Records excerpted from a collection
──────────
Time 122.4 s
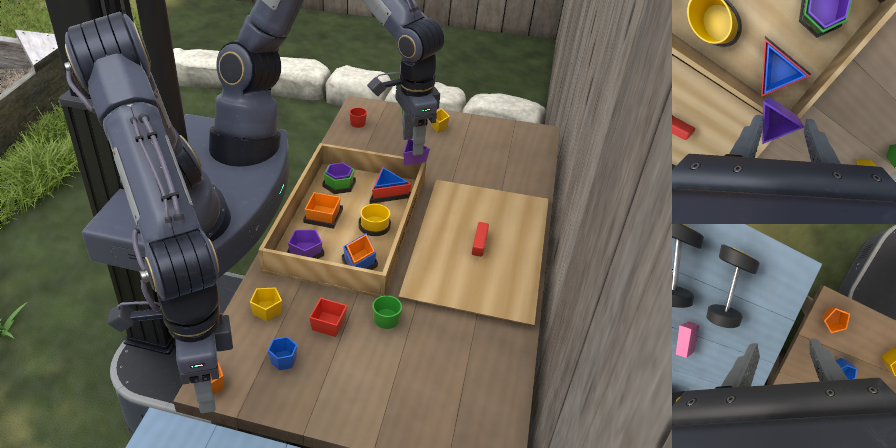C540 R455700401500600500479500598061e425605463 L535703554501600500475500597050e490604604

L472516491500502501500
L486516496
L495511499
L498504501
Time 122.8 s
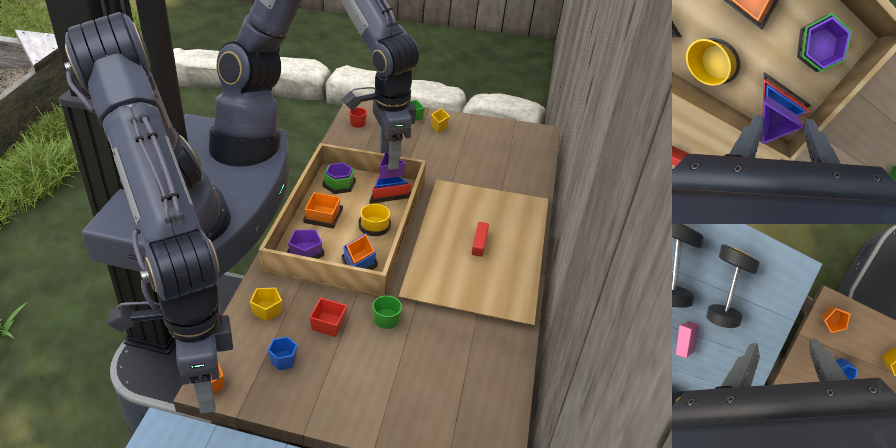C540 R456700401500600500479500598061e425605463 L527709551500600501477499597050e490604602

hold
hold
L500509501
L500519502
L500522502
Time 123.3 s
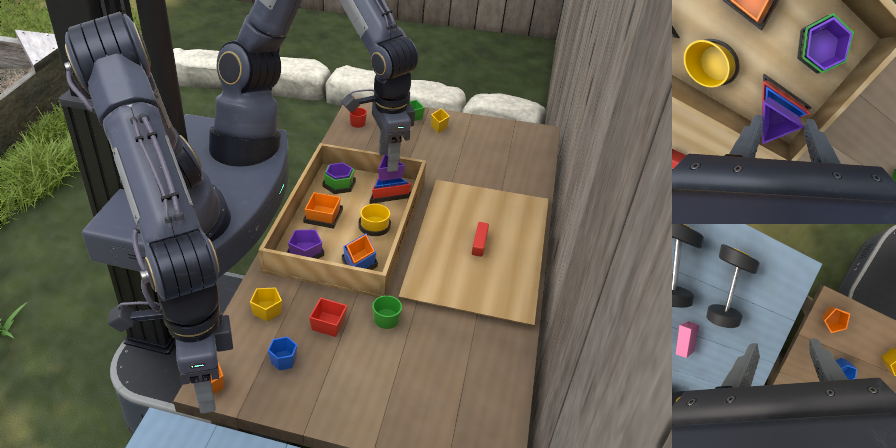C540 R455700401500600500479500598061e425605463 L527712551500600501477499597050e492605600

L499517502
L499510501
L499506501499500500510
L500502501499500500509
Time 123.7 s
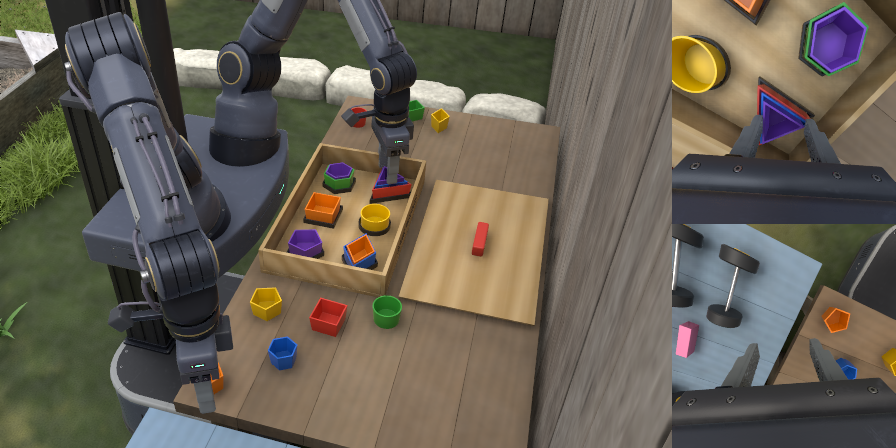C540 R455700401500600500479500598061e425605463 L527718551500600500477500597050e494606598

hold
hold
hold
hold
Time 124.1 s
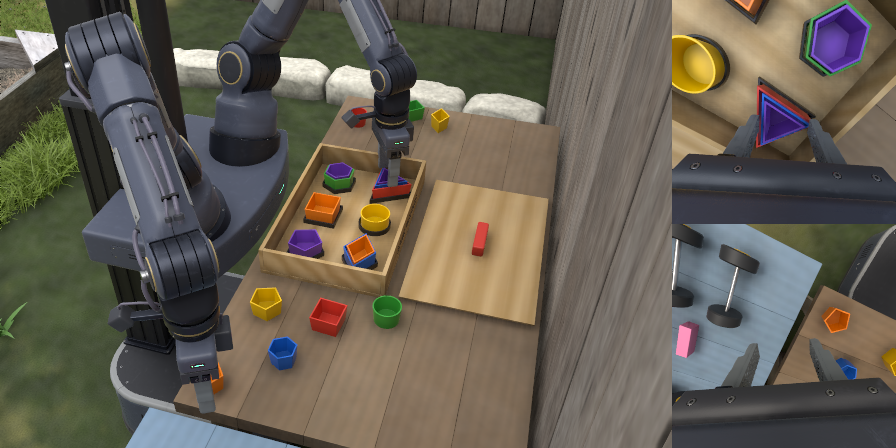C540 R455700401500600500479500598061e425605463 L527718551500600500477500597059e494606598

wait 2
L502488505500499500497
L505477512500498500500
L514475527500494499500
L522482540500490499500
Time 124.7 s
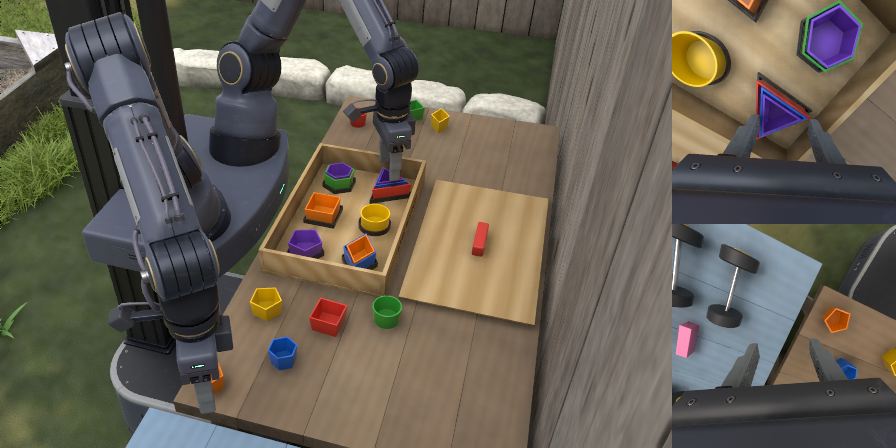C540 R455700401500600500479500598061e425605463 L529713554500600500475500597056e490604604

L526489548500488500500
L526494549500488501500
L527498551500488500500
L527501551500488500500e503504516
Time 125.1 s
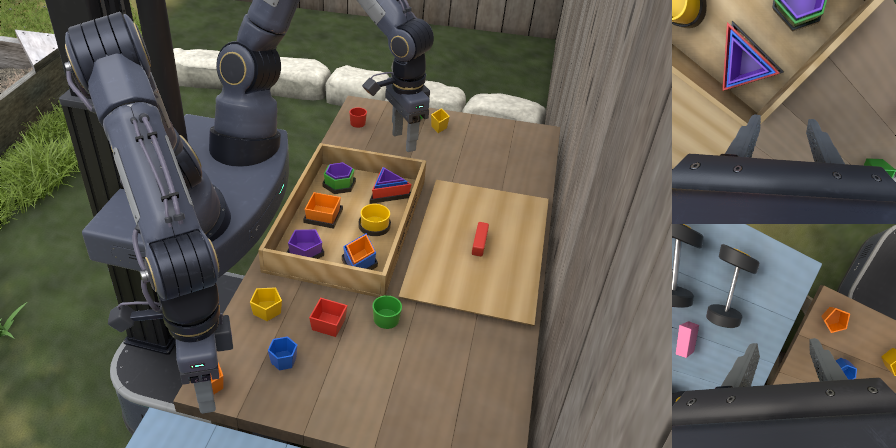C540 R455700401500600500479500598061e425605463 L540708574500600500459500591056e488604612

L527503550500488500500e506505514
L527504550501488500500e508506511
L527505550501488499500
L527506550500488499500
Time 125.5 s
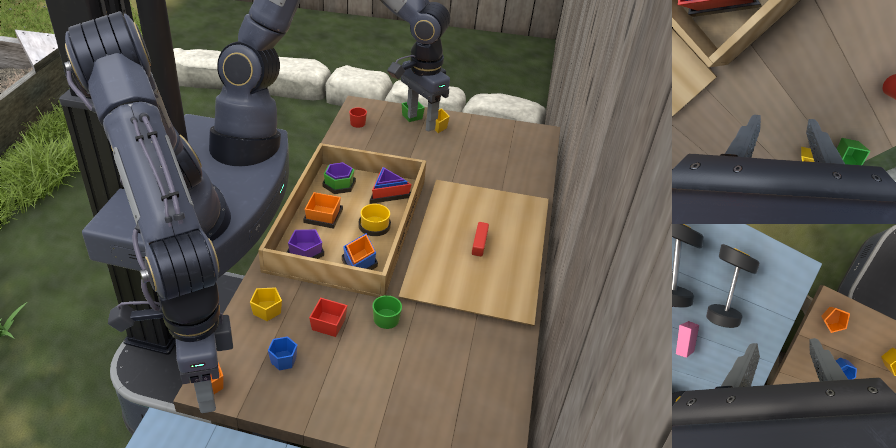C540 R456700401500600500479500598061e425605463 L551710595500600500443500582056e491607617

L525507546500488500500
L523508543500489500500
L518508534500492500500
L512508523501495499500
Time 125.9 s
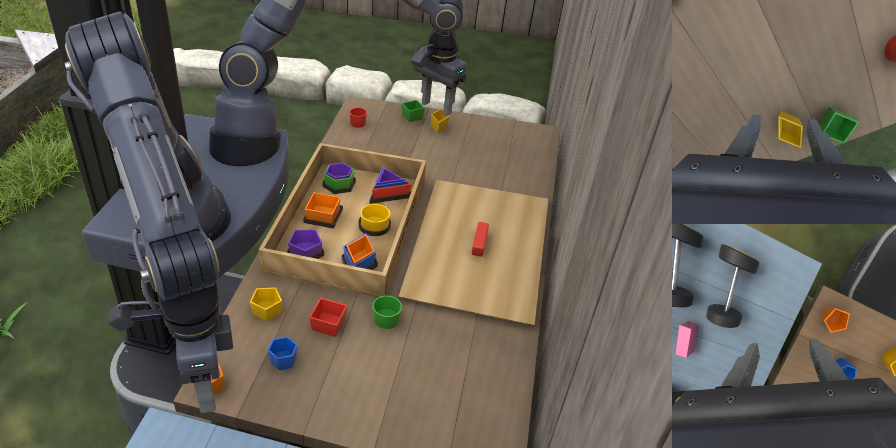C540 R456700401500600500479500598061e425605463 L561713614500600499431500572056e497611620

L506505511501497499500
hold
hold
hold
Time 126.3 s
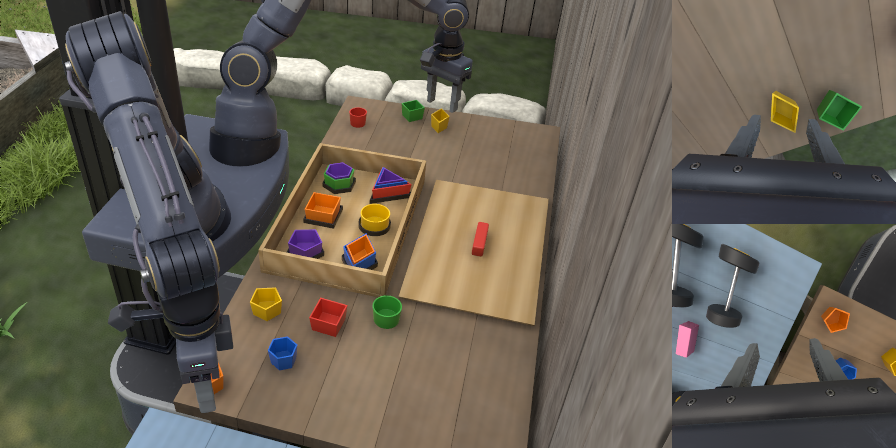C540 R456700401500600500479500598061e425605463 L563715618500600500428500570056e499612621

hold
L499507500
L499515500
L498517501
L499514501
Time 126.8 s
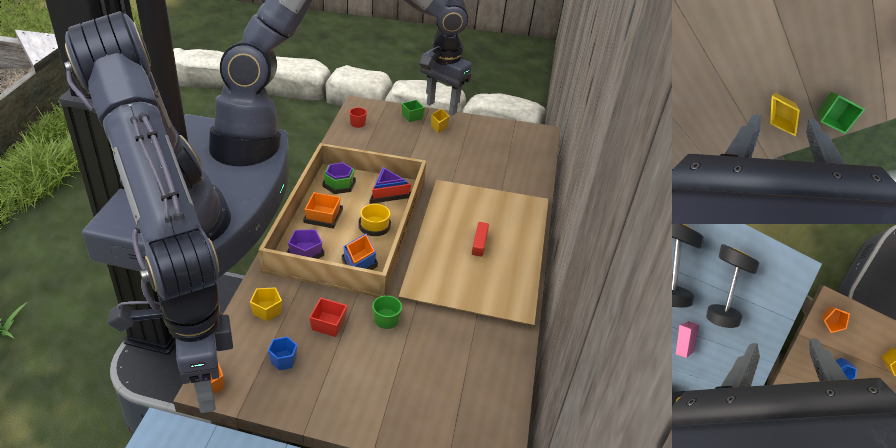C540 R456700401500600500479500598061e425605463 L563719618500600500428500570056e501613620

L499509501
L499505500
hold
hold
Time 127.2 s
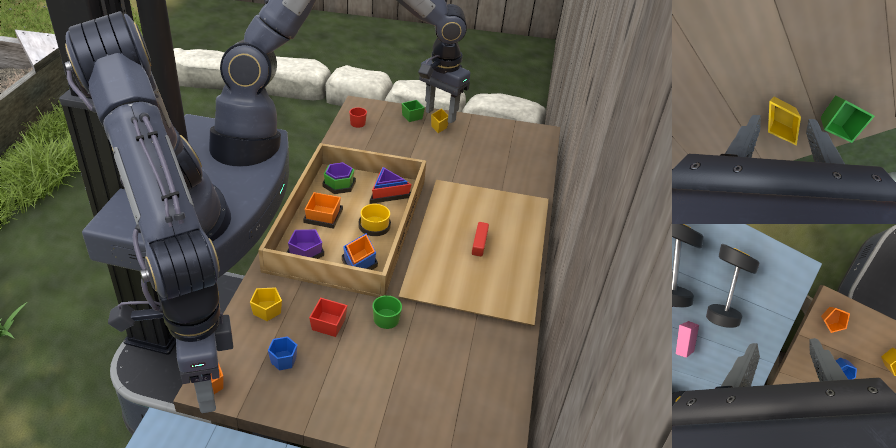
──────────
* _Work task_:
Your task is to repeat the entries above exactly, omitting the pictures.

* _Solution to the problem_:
Time 122.4 s
C540 R455700401500600500479500598061e425605463 L535703554501600500475500597050e490604604

L472516491500502501500
L486516496
L495511499
L498504501
Time 122.8 s
C540 R456700401500600500479500598061e425605463 L527709551500600501477499597050e490604602

hold
hold
L500509501
L500519502
L500522502
Time 123.3 s
C540 R455700401500600500479500598061e425605463 L527712551500600501477499597050e492605600

L499517502
L499510501
L499506501499500500510
L500502501499500500509
Time 123.7 s
C540 R455700401500600500479500598061e425605463 L527718551500600500477500597050e494606598

hold
hold
hold
hold
Time 124.1 s
C540 R455700401500600500479500598061e425605463 L527718551500600500477500597059e494606598

wait 2
L502488505500499500497
L505477512500498500500
L514475527500494499500
L522482540500490499500
Time 124.7 s
C540 R455700401500600500479500598061e425605463 L529713554500600500475500597056e490604604

L526489548500488500500
L526494549500488501500
L527498551500488500500
L527501551500488500500e503504516
Time 125.1 s
C540 R455700401500600500479500598061e425605463 L540708574500600500459500591056e488604612

L527503550500488500500e506505514
L527504550501488500500e508506511
L527505550501488499500
L527506550500488499500
Time 125.5 s
C540 R456700401500600500479500598061e425605463 L551710595500600500443500582056e491607617

L525507546500488500500
L523508543500489500500
L518508534500492500500
L512508523501495499500
Time 125.9 s
C540 R456700401500600500479500598061e425605463 L561713614500600499431500572056e497611620

L506505511501497499500
hold
hold
hold
Time 126.3 s
C540 R456700401500600500479500598061e425605463 L563715618500600500428500570056e499612621

hold
L499507500
L499515500
L498517501
L499514501
Time 126.8 s
C540 R456700401500600500479500598061e425605463 L563719618500600500428500570056e501613620

L499509501
L499505500
hold
hold
Time 127.2 s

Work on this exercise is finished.